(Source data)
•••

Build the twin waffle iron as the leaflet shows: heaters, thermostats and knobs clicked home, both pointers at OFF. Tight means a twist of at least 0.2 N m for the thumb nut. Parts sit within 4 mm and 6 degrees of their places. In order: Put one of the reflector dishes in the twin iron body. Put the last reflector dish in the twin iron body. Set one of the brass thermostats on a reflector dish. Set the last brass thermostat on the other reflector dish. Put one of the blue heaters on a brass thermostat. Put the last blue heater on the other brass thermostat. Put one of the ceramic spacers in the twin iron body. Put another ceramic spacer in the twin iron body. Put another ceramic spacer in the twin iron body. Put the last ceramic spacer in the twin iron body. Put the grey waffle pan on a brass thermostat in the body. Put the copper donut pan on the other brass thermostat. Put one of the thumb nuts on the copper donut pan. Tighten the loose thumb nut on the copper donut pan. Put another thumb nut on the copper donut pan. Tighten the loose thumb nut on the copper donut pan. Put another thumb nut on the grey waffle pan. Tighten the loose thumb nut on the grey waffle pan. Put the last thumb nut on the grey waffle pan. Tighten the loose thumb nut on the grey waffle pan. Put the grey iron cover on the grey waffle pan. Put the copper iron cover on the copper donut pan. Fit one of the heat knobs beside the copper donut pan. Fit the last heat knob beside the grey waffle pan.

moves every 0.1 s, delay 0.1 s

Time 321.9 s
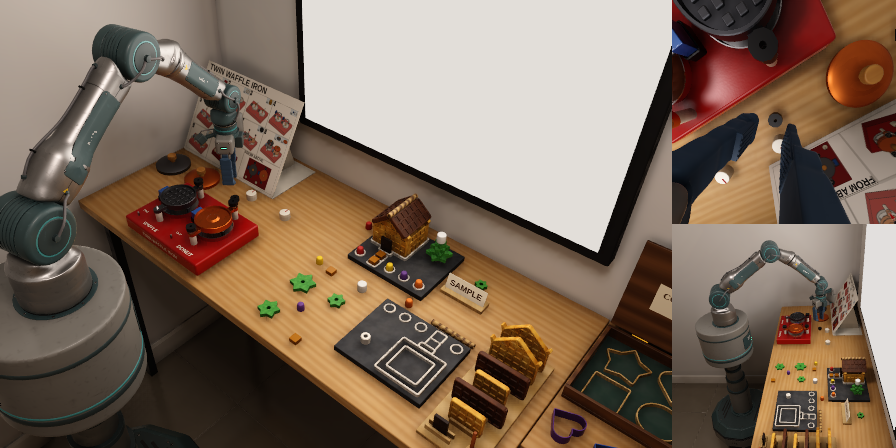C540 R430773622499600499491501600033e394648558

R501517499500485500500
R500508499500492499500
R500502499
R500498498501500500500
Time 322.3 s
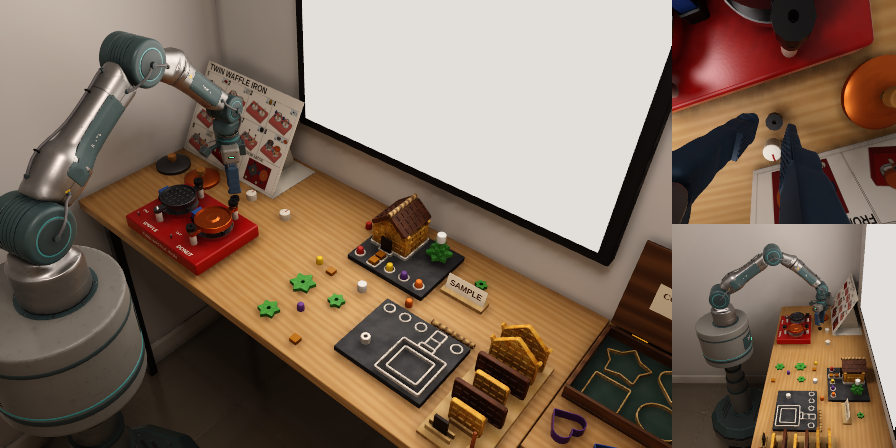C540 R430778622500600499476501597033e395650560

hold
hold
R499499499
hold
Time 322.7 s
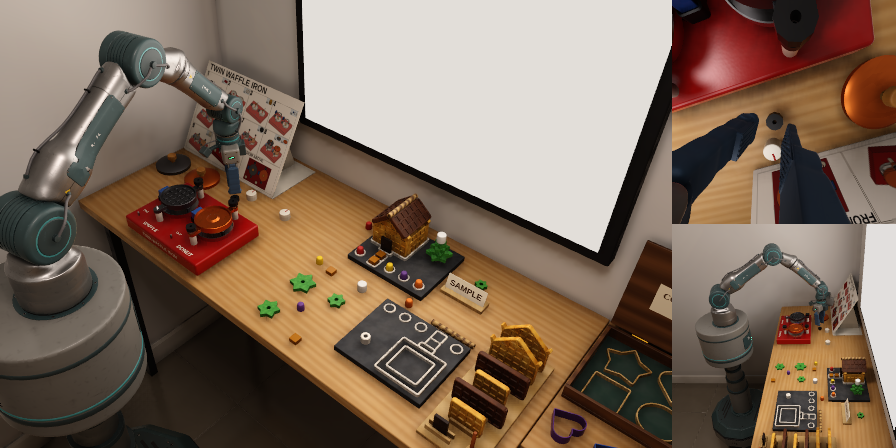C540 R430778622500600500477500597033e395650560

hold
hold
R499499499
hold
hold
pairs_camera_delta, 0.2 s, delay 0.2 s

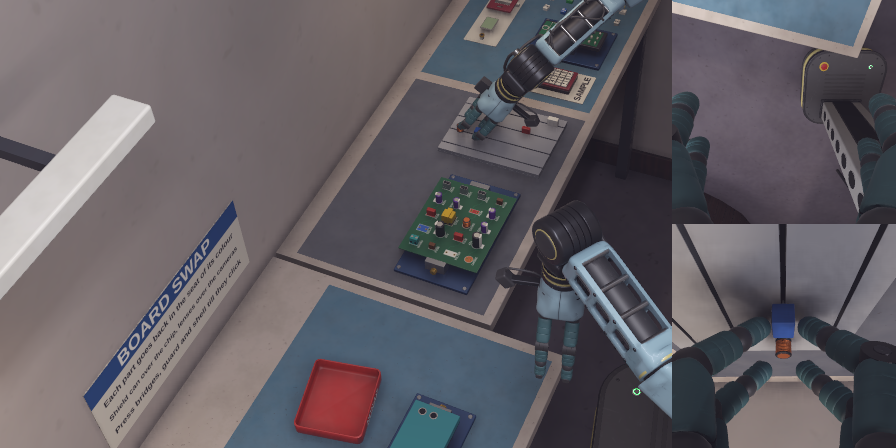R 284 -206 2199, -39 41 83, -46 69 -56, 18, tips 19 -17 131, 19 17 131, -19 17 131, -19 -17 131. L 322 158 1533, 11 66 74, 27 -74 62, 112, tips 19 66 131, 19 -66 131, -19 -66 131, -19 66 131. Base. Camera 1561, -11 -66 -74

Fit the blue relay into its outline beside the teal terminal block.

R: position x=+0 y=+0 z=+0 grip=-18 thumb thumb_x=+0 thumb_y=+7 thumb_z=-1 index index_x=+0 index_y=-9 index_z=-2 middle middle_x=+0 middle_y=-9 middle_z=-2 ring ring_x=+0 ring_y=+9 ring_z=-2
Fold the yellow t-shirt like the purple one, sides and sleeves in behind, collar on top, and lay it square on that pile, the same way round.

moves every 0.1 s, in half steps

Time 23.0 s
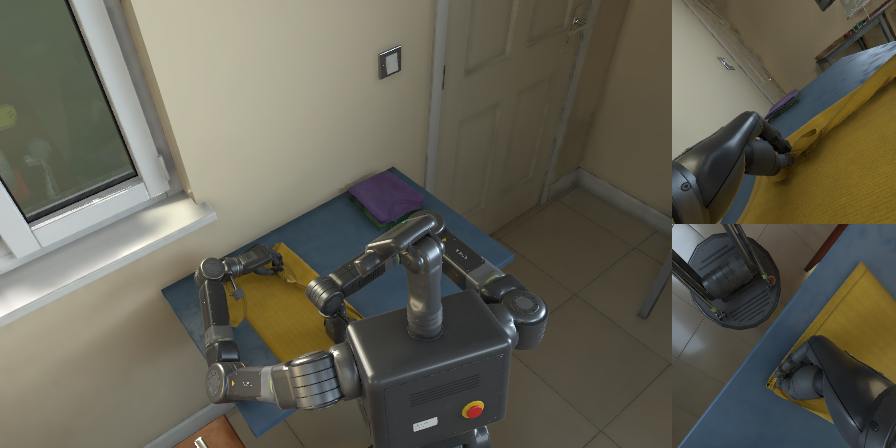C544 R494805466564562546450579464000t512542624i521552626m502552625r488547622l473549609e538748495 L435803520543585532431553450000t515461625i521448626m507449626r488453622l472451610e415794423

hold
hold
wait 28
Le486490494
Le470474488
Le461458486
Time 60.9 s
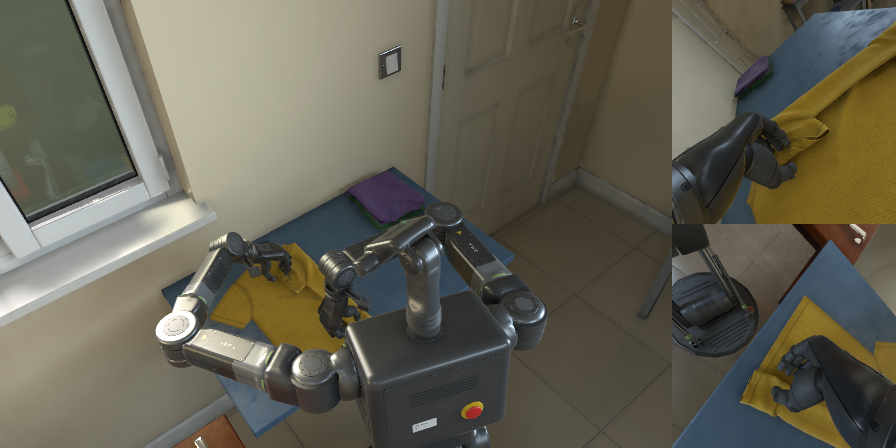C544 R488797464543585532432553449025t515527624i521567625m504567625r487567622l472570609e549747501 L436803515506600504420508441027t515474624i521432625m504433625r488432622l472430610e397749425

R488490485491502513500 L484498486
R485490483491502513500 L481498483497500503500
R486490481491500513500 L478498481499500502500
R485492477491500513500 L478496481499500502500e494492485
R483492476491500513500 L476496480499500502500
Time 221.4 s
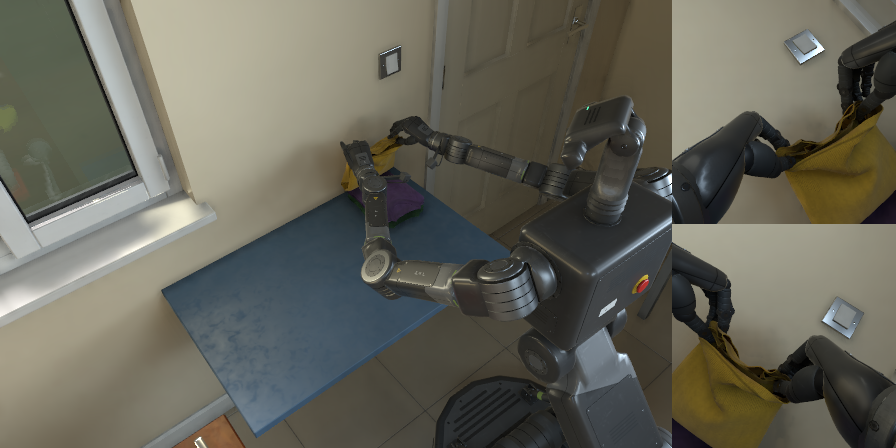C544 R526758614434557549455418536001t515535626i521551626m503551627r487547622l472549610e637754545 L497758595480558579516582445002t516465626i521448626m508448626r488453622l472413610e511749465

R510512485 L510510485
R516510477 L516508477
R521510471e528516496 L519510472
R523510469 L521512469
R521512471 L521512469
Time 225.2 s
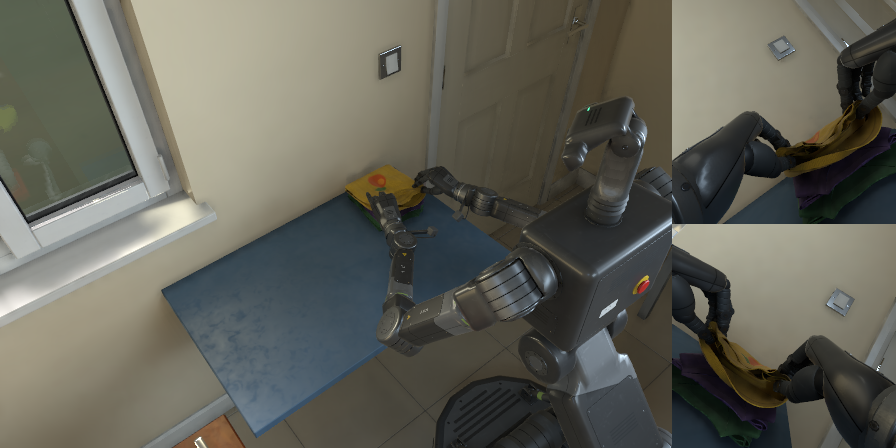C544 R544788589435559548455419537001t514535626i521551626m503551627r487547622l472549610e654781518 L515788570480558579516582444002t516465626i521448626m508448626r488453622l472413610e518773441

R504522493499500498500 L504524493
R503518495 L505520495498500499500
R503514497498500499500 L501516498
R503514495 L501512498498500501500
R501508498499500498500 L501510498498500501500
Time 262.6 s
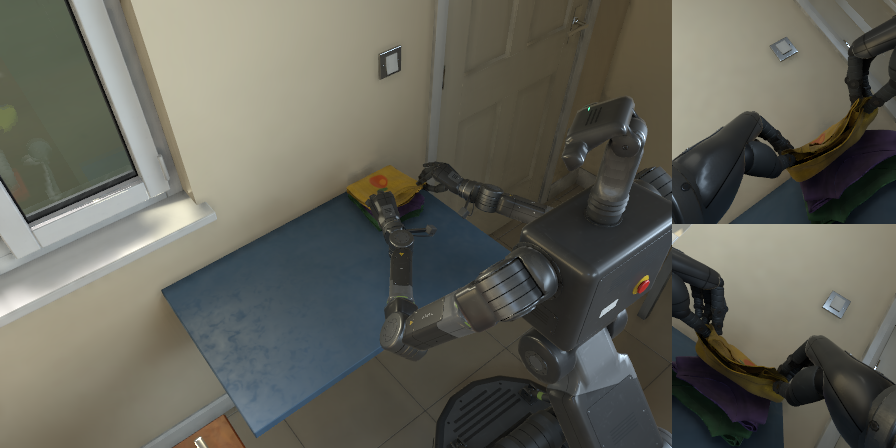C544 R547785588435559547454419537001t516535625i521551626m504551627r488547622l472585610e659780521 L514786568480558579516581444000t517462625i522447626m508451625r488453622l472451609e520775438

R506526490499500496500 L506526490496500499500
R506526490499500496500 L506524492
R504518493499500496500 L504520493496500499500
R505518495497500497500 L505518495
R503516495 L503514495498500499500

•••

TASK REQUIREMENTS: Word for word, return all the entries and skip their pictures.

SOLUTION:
Build the twin waffle iron as the leaflet shows: heaters, thermostats and knobs clicked home, both pointers at OFF. Tight means a twist of at least 0.2 N m for the thumb nut. Parts sit within 4 mm and 6 degrees of their places. In order: Put one of the reflector dishes in the twin iron body. Put the last reflector dish in the twin iron body. Set one of the brass thermostats on a reflector dish. Set the last brass thermostat on the other reflector dish. Put one of the blue heaters on a brass thermostat. Put the last blue heater on the other brass thermostat. Put one of the ceramic spacers in the twin iron body. Put another ceramic spacer in the twin iron body. Put another ceramic spacer in the twin iron body. Put the last ceramic spacer in the twin iron body. Put the grey waffle pan on a brass thermostat in the body. Put the copper donut pan on the other brass thermostat. Put one of the thumb nuts on the copper donut pan. Tighten the loose thumb nut on the copper donut pan. Put another thumb nut on the copper donut pan. Tighten the loose thumb nut on the copper donut pan. Put another thumb nut on the grey waffle pan. Tighten the loose thumb nut on the grey waffle pan. Put the last thumb nut on the grey waffle pan. Tighten the loose thumb nut on the grey waffle pan. Put the grey iron cover on the grey waffle pan. Put the copper iron cover on the copper donut pan. Fit one of the heat knobs beside the copper donut pan. Fit the last heat knob beside the grey waffle pan.

moves every 0.1 s, delay 0.1 s

Time 321.9 s
C540 R430773622499600499491501600033e394648558

R501517499500485500500
R500508499500492499500
R500502499
R500498498501500500500
Time 322.3 s
C540 R430778622500600499476501597033e395650560

hold
hold
R499499499
hold
Time 322.7 s
C540 R430778622500600500477500597033e395650560

hold
hold
R499499499
hold
hold
pairs_camera_delta, 0.2 s, delay 0.2 s

R 284 -206 2199, -39 41 83, -46 69 -56, 18, tips 19 -17 131, 19 17 131, -19 17 131, -19 -17 131. L 322 158 1533, 11 66 74, 27 -74 62, 112, tips 19 66 131, 19 -66 131, -19 -66 131, -19 66 131. Base. Camera 1561, -11 -66 -74

Fit the blue relay into its outline beside the teal terminal block.

R: position x=+0 y=+0 z=+0 grip=-18 thumb thumb_x=+0 thumb_y=+7 thumb_z=-1 index index_x=+0 index_y=-9 index_z=-2 middle middle_x=+0 middle_y=-9 middle_z=-2 ring ring_x=+0 ring_y=+9 ring_z=-2
Fold the yellow t-shirt like the purple one, sides and sleeves in behind, collar on top, and lay it square on that pile, the same way round.

moves every 0.1 s, in half steps

Time 23.0 s
C544 R494805466564562546450579464000t512542624i521552626m502552625r488547622l473549609e538748495 L435803520543585532431553450000t515461625i521448626m507449626r488453622l472451610e415794423

hold
hold
wait 28
Le486490494
Le470474488
Le461458486
Time 60.9 s
C544 R488797464543585532432553449025t515527624i521567625m504567625r487567622l472570609e549747501 L436803515506600504420508441027t515474624i521432625m504433625r488432622l472430610e397749425

R488490485491502513500 L484498486
R485490483491502513500 L481498483497500503500
R486490481491500513500 L478498481499500502500
R485492477491500513500 L478496481499500502500e494492485
R483492476491500513500 L476496480499500502500
Time 221.4 s
C544 R526758614434557549455418536001t515535626i521551626m503551627r487547622l472549610e637754545 L497758595480558579516582445002t516465626i521448626m508448626r488453622l472413610e511749465

R510512485 L510510485
R516510477 L516508477
R521510471e528516496 L519510472
R523510469 L521512469
R521512471 L521512469
Time 225.2 s
C544 R544788589435559548455419537001t514535626i521551626m503551627r487547622l472549610e654781518 L515788570480558579516582444002t516465626i521448626m508448626r488453622l472413610e518773441

R504522493499500498500 L504524493
R503518495 L505520495498500499500
R503514497498500499500 L501516498
R503514495 L501512498498500501500
R501508498499500498500 L501510498498500501500
Time 262.6 s
C544 R547785588435559547454419537001t516535625i521551626m504551627r488547622l472585610e659780521 L514786568480558579516581444000t517462625i522447626m508451625r488453622l472451609e520775438

R506526490499500496500 L506526490496500499500
R506526490499500496500 L506524492
R504518493499500496500 L504520493496500499500
R505518495497500497500 L505518495
R503516495 L503514495498500499500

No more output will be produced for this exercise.